The Lokoja River Port, one of the leading projects for the transformation of Nigerian inland waterways and maritime sector, has stalled for 14 years despite gulping billions, investigations have revealed.
21st CENTURY CHRONICLE findings have shown that work is yet to resume at the project site in Akpanya community in Kogi State since 2016 when the contractor abandoned the site.
The contract was awarded in 2007 by President Umar Musa Yar’adua’s administration.
The inland waterways transformation masterplan was designed to include 11 river ports and 21 jetties. The other ports were proposed to be located at Baro in Niger; Onitsha in Anambra; Oguta in Imo; Okwagbe in Edo; Yenagoa in Bayelsa; Agenebode in Edo; Makurdi in Benue; Numan in Adamawa; Lokoja and Idah in Kogi.
Some of the jetties on the other hand were to be located in Eket, Nwaniga, Port Harcourt, Igbokoda, Yauri, Shinkatu, Kpata, Ilushin, Asaba, Aboh, Ibi, Lau, Baruka, Ndoni, Opobo, Owerinta, Sagbama, Atani and Numan.
Many reviews in-between
21st CENTURY CHRONICLE learnt that the Lokoja port project was first awarded to Messrs Foby Engineering Limited at the cost of N2.3 billion in 2007 and that a mobilisation fee of N800m was paid.
However, the project was said to have been revoked due to the inability of the contractor to perform and that it was later reviewed and subsequently re-awarded in the second quarter of 2012 to another company, Inter-Bau Construction Limited, at the cost of N4.112 billion.
The administration of former President Goodluck Jonathan which re-awarded the contract on March 23, 2012, and gave the contractor 57 weeks as the expected period for the completion of the project.
Our correspondent that as at December 2013, when the project was expected to be completed and commissioned, the major component of the work was yet to take off even with almost 50 percent of the contract’s sum paid.
It was further learnt that when the new administration came on stream, the contractor applied for a 100 percent review of the money to the Ministry of Transportation on the ground that the cost of materials had gone up.

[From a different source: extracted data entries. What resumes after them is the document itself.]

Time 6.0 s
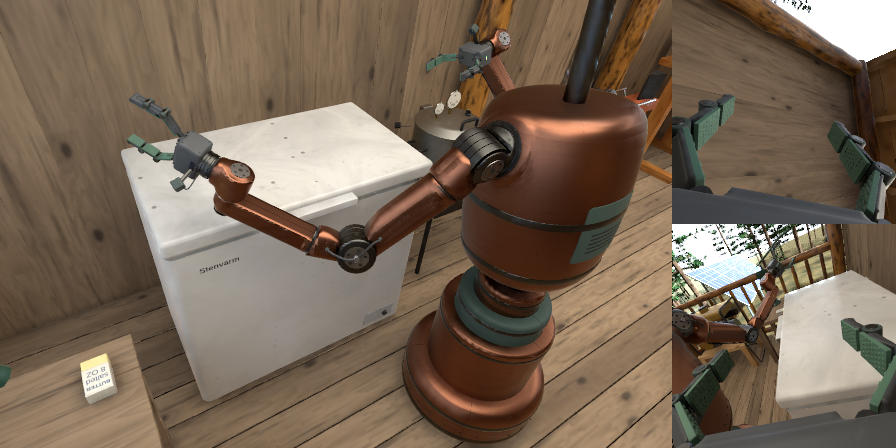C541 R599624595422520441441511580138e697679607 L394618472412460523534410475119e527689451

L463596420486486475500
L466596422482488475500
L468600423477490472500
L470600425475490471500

Rotimi Amaechi, the minister, allegedly turned down the request, while querying the rationale for an upward review of a project whose capacity and specifications were below that of the Baro Inland Port.
Our correspondent reports that the Baro port was built by a Chinese firm, CGCC Global Project Nigeria Limited, at the cost of N5.8 billion.

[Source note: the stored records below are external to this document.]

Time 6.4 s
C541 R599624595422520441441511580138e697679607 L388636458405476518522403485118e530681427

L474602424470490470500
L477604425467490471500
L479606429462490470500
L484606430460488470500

It has a quay length of 150 metres, cargo stacking yard of 7,000 square metres, a transit shed of 3,600 square metres and an estimated capacity of 5,000 TEU at a time.
It was gathered that while the dilly-dallying between the transportation ministry and the contractor was going on, funds were not released to proceed with the project, while salaries accumulated thereby resulting in a protest.
Still another review
However, 21st CENTURY CHRONICLE learnt that the federal government, last year, approved the upward review of the projects’ sum.
The Managing Director of the National Inland Waterways Authority (NIWA), George Moghalu, told our correspondent via telephone that “The Federal Executive Council (FEC) graciously approved the Ministry of Transportation’s memo for N2 billion revised cost for the completion of the project,” adding that the approval put the total cost of the project at N6.4 billion from N4.112 billion.
Moghalu noted that the federal government was committed to ensuring that the port which was “critical to Nigeria’s waterways operation” was completed and operational.
He said despite the cessation of work on the main project due to some bottlenecks, the authority had been on site extending the fetching and other works.
Also, NIWA’s General Manager, Corporate Affairs, Jibril Darda’u, said following the review of the contract’s sum, the contractor had been moving equipment to the site.
However, there was still no sign of activity when our correspondent visited the site last week and the tarred road to the vicinity was blocked to vehicular traffic.
Our correspondent also observed that structures which serve as offices of the company’s managers and engineers have not been refurbished ahead of their planned return.
One of the company’s security men, Malam Ishaq Musa, still keeps watch on the facility which comprises heavy duty vehicles and other machines.
Malam Musa said, “I also learnt that our people would return to site, but that was last year; we have not seen them yet. We do shift duty with my colleagues. We are the only staff around for now.”
Host community wants quick action
The people of Akpanya community expressed disappointment over the delay in the completion of the project after donating their land for the purpose.
Oheteh Dauda, the community’s spokesman, said a lot of promises were thrown their way by the federal government in form of jobs for their youths, social amenities and economic empowerment.
Dauda said, “Our hope and expectations, as well as the enthusiasm which heralded the commencement of the project, are fast fading.”
However, Moghalu said there was a silver lining despite the seeming dark cloud, assuring that, “There is no cause for alarm, the federal government is passionate about the project and we will see it to fruition.”